Pour faire plus ample connaissance avec le reste du casting, on vous renvoie vers nos deux galeries réalisées plus tôt dans la journée. - Phil Anthropik

Les Nations Unies du poker

WSOP
La tendance observée depuis l'ère Covid se confirme : en majorité écrasante au départ du Main Event, les Américains ne sont plus que dix parmi les demi-finalistes. Avec notamment deux Portugais, deux Espagnols et un Belge bien connu de nos services, l'Europe a encore une belle carte à jouer. Mais attention... les USA restent sur deux victoires consécutives, et rappelez-vous de cette finale 2023, où figuraient seulement trois locaux : ils ont fini sur le podium !

Nom Pays Jetons
Kenny Hallaert Belgique 63,6 m. (106 BB)
Braxton Dunaway USA 51,1 m. (85 BB)
Muhamet Perati Italie 50,1 m. (83 BB)
Adam Hendrix USA 39,5 m. (66 BB)
Luka Bojovic Serbie 33,9 m. (56 BB)
Richard Freitas Brésil 32,5 m. (54 BB)
Joey Padron USA 32,5 m. (54 BB)
Daniel Iachan USA 28,1 m. (47 BB)
Ruben Correia Portugal 26,7 m. (44 BB)
Daehyung Lee Corée du Sud 25,6 m. (43 BB)
Stefan Nemetz Autriche 23,2 m. (39 BB)
Tony Gregg USA 22,5 m. (37 BB)
Maksim Pisarenko Russie 18,9 m. (31 BB)
Lautaro Guerra Espagne 18 m. (30 BB)
Leo Margets
(Team Winamax)
Espagne 17,8 m. (30 BB)
Joseph Ozimok USA 15,1 m. (25 BB)
Diego Ponce Mexique 14,9 m. (25 BB)
Jarod Minghini USA 14,2 m. (24 BB)
Michael Mizrachi USA 11,4 m. (19 BB)
Sergio Veloso Portugal 11,2 m. (19 BB)
Sebastian Schulze Allemagne 11 m. (18 BB)
Chris Dombrowski USA 11 m. (18 BB)
John Wasnock USA 9,5 m. (16 BB)
Tomas Szwarcberg Mexique 5,4 m. (9 BB)

Ils nous auront fait vibrer

Thomas Eychenne
Le Main Event est la grande conclusion des WSOP, le point d'orgue ultime, qui, comme cette ponctuation musicale, peut durer autant que le chef d'orchestre le désire. Les chefs, ils étaient deux aujourd’hui pour mener le clan français. Depuis des jours, ils font vibrer toute la communauté bleue restée au pays. Rapidement, c'est Thomas Eychenne qui a calanché, avec une chute en deux temps.
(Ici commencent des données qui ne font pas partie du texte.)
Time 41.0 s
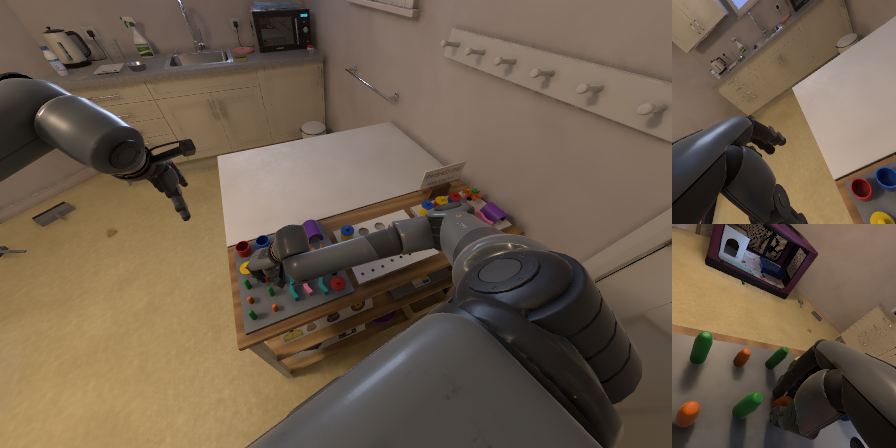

D'abord en perdant la moitié de son stack en abandonnant un brelan contre un bluff signé Nadav Barash, puis dans une classique confrontation avec As-Roi contre deux Rois. 47ᵉ, LaWatch est reparti avec un chèque XXL de 200 000 dollars.

Adrien Zychowski
Le résident maltais laissait seul Adrien Zychowski porter l'étendard français. Il s’est battu comme un lion, malgré un stack tournant autour des 20 blindes toute la journée. Le field se réduisait, et on commençait à y croire, mais un 3-way all-in avec paire de 7 contre As-Dame et As-Roi a tourné au vinaigre, mettant fin au magnifique deep run du membre de la Team Élite Poker. Nos espoirs, il les a portés jusqu’à une 34ᵉ place qui le couronne de 300 000 dollars. - Phil Anthropik

Leur départ nous a rendus tristes (ou pas)

William Kassouf
Une élimination de ce Day 7 éclipse évidemment toutes les autres (le dernier ancien vainqueur encore en course Greg Merson, l'imprévisible canadien Eric Afriat, le vétéran Theo Tran...) Celle d'un joueur qui n'a cessé de se faire remarquer par son comportement hyperactif, agressif, incontrôlable depuis deux jours (voire : depuis dix ans, car ce n'est pas un nouveau venu). Celle d'un joueur que rien n'a pu faire revenir à la raison, ni l'indifférence que lui ont témoignée la plupart de ses adversaires, ni la quantité incalculable d'avertissements que les arbitres lui ont infligé. Celle d'un joueur qui est mort comme il a vécu dans le tournoi : dans une logorrhée verbale allant bien au-delà du supportable, un flot de paroles ininterrompu à s'en faire péter les oreilles, la même litanie qu'il n'avait cessée de servir à toute la salle (et tout le stream) tout au long des 48 dernières heures. William Kassouf : l'incarnation suprême de l'absence de surmoi à la table de poker, a quitté le tournoi en 33e position. Deux minutes après sa dernière main, l'ancien avocat était encore à la table, en train d'argumenter avec les floors, se présentant en victime innocente seule contre tous. Ce n'est qu'après l'arrivée de la sécurité qu'il a consenti à quitter la zone de jeu... non sans avoir été informé qu'il ne serait plus le bienvenu sur les WSOP jusqu'à la fin du festival. Lorsque la scène a été diffusée une heure plus tard sur l'écran géant de la grande ballroom du Paris, des centaines de joueurs en lice dans les autres tournois des WSOP ont applaudi comme un seul homme. Du jamais vu. Et, on l'espère, du jamais revu. - Benjo

Le Day 8 débutera exceptionnellement une heure plus tard que prévu (on a joué tard ce soir !), dimanche à 13 heures. Le streaming débutera avec une heure de décalage, soit 23 heures pour ceux qui n'ont pas peur de faire une nuit blanche depuis la France !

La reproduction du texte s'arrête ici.